Савельев временами задумывался о сути командирской работы и мысленно не соглашался с теми, кто усматривал в ней исключительно правомочия скреплять своей подписью свидетельство о браке или о смерти; обязанность покидать последним тонущую подлодку; быть ратоборцем, мореходом, инженером, физиком-ядерщиком, гидрологом, астрономом; знать тайнопись шифротелеграмм; держать в голове сотни директив, приказов, наставлений, инструкций, морских лоций, международных правил; помнить флаги свода сигналов, тактико-технические характеристики неприятельских кораблей и пункты суточного плана. Капитан первого ранга Савельев искренне полагал, что, прежде всего, он должен ощутить человека. Познать его подлинные глубины. Но при этом Андрей Николаевич опасался, что любая высказанная им мысль о человеке окажется неправдой. Недаром же Тютчев считал, что «мысль изречённая есть ложь».

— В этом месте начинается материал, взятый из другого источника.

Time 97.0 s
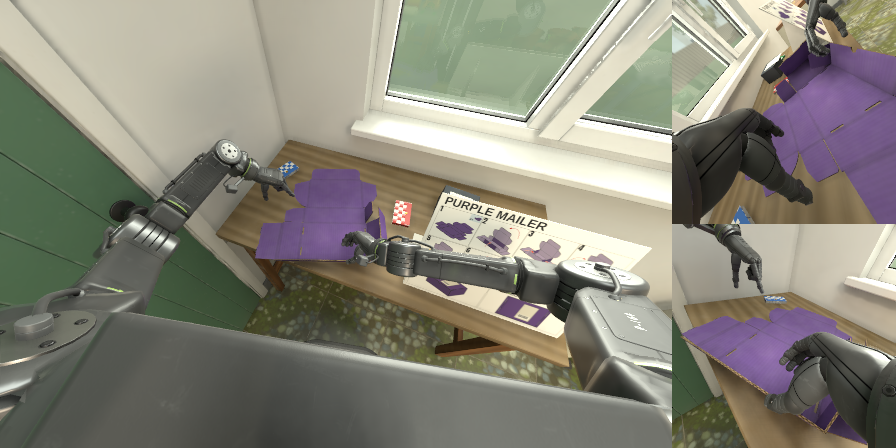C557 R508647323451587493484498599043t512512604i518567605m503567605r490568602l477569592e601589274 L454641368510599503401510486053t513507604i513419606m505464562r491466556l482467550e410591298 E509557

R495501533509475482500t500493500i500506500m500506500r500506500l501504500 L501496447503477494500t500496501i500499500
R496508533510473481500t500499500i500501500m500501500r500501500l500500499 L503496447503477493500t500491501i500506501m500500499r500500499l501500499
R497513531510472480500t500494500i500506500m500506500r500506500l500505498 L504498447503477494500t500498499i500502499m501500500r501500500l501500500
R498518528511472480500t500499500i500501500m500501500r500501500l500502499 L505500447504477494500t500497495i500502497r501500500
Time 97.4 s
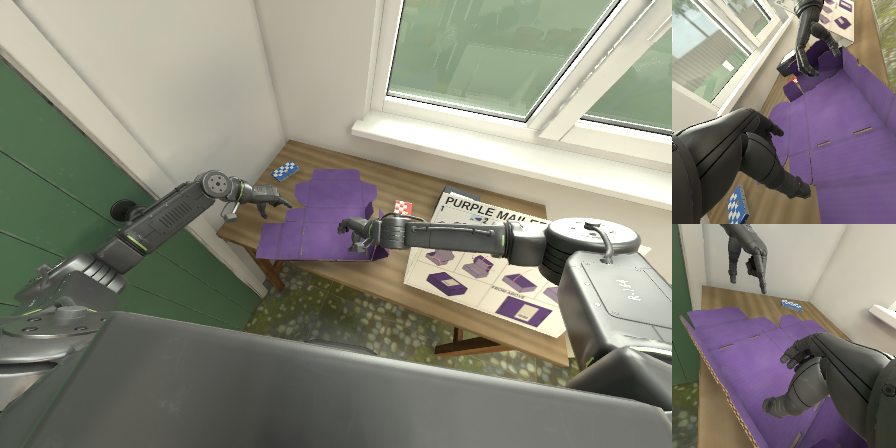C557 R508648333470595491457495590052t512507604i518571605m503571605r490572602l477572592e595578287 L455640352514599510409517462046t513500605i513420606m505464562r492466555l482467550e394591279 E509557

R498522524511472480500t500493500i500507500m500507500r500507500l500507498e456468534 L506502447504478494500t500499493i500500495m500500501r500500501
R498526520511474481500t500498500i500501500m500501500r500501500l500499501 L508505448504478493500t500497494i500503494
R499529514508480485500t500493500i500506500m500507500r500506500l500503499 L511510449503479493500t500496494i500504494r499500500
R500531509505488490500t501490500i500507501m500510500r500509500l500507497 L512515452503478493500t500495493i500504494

Как-то раз, незадолго до этого похода, в учебном центре в эстонском Палдиски командир попросил Широкорада зайти к нему. В комнате не включался свет, и Андрею Николаевичу требовалась помощь. Когда всё уже было починено и Широкорад смог оглядеться, то он вдруг словно очутился в мастерской художника – в центре темнел этюдник, стол был завален эскизами, рисунками, панно. И на них – моряки, выписанные углем. А какое богатство тонов: от воздушного серого до глубочайшего чёрного!

– Товарищ командир, – проговорил, растягивая слова, Широкорад, – а пейзажи вы совсем не рисуете? Ну, маслом? Или чем—то ещё?

– Александр Иваныч, давайте-ка для начала условимся: никто в экипаже не должен знать, что вы тут видели. Идёт?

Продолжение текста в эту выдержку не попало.